Besides, compared with the Point-MAE, the differences are also distinct: 1) For processing steps, Point-MAE directly generates the random tokens via a lightweight PointNet. In contrast, we propose a point scanning strategy, which leverages the space-filling curves to transform the unstructured point clouds into a regular sequence; 2) For feature extraction, Point-MAE employs a vanilla Transformer. In contrast, we merge the vanilla Mamba with the proposed order indicator, making the mamba preserving the integrity of the spatial information from different scanning curves; 3) For pre-training, the Point-MAE is the traditional random mask modeling paradigm, while our PointMamba proposes serialization-based mask modeling, allowing the model exact the general local relationships from different scanning curves via the proposed order indicator; 4)We also provide detailed theoretical analyses of why PointMamba work well in point cloud tasks, while it seems lack on Point-MAE.
Overall, although our method presents a simple pipeline, the processing steps, feature extraction, pre-training, etc, are significantly different from the previous methods. As R2 said, “…the proposed method is simple, elegant, and effective, establishing a solid Mamba-based baseline for point cloud analysis tasks…”, we believe our method would be interesting and valuable for people in this area. We will deeply discuss the differences in the revised version.

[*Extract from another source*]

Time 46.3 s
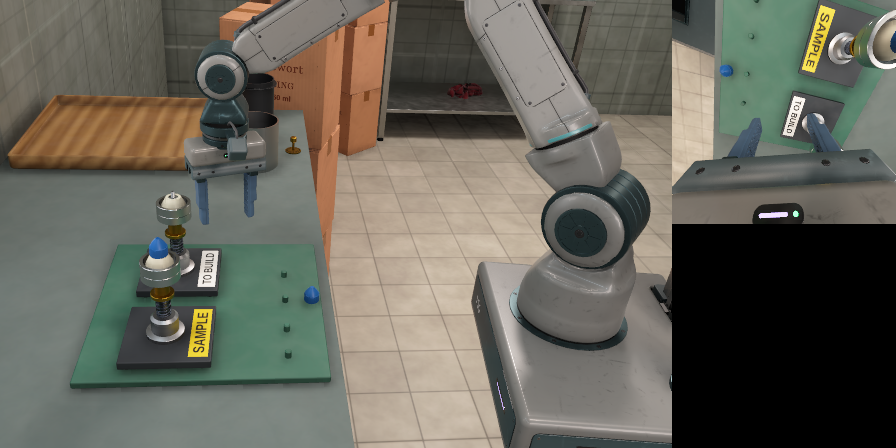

- To weakness 3: “…trade-offs between model complexity and performance…the effect of partially using PointMamba becomes worse instead.”
Reply: Thanks. Please refer to Tab.1, Tab.2, and Tab.3 of the manuscript, where our method consistently performs better on all conducted datasets compared with the single-modal SOTA Transformer-based methods. Note that some methods (e.g., ACT) adopt multi-modal information (e.g., text description or 2D), which is unfair for comparison, but we still surpass it in most datasets.
- To weakness 4: “…have the most obvious impact on the experimental results…no additional description or setting in the paper.”
Reply: Thanks. We prove that directly replacing the transformer with mamba in Point-MAE can not achieve ideal performance due to the unidirectional modeling of mamba in Point Cloud. Therefore, we propose serialization operations, including point scanning strategy, order indicator, and serialization-based mask modeling. Therefore, serialization operations naturally reflect the performance gains, which verify the effectiveness of our proposed key designs.
Besides, we would like to clarify that Fig.4 is not the only proposed core. It just means the proposed serialization-based mask modeling paradigm and the comprehensive overall core designs are presented in Fig.2. Compared with the Transformer-based method (e.g., Point-MAE, PointGPT), we present substantive differences: point scanning strategy, order indicator, serialization-based mask modeling (please see the reply to weakness 1&2). Furthermore, the Hilber is a representative space-filling curve, which we adopt into our proposed key designs. The preliminary of Hilbert is listed in Sec. 3 of the manuscript, and we provide further descriptions in reply to the minor problem of Reviewer 2 (Please refer to it).
- To question 1: “…only works well in Hiber conditions?…”
Reply: Thanks. We have conducted experiments to analyze the effect of different scanning curves in our key designs, as shown in Tab.6 of the original manuscript. Specifically, we argue that using the space scanning curve sequences along a specific pattern of spatial locations offers a more logical sequence modeling order for SSM. The experiments also prove that it can achieve notable performance gains compared with the random paradigm. Among them, Hilbert achieves the best results due to their superior locality-preserving properties.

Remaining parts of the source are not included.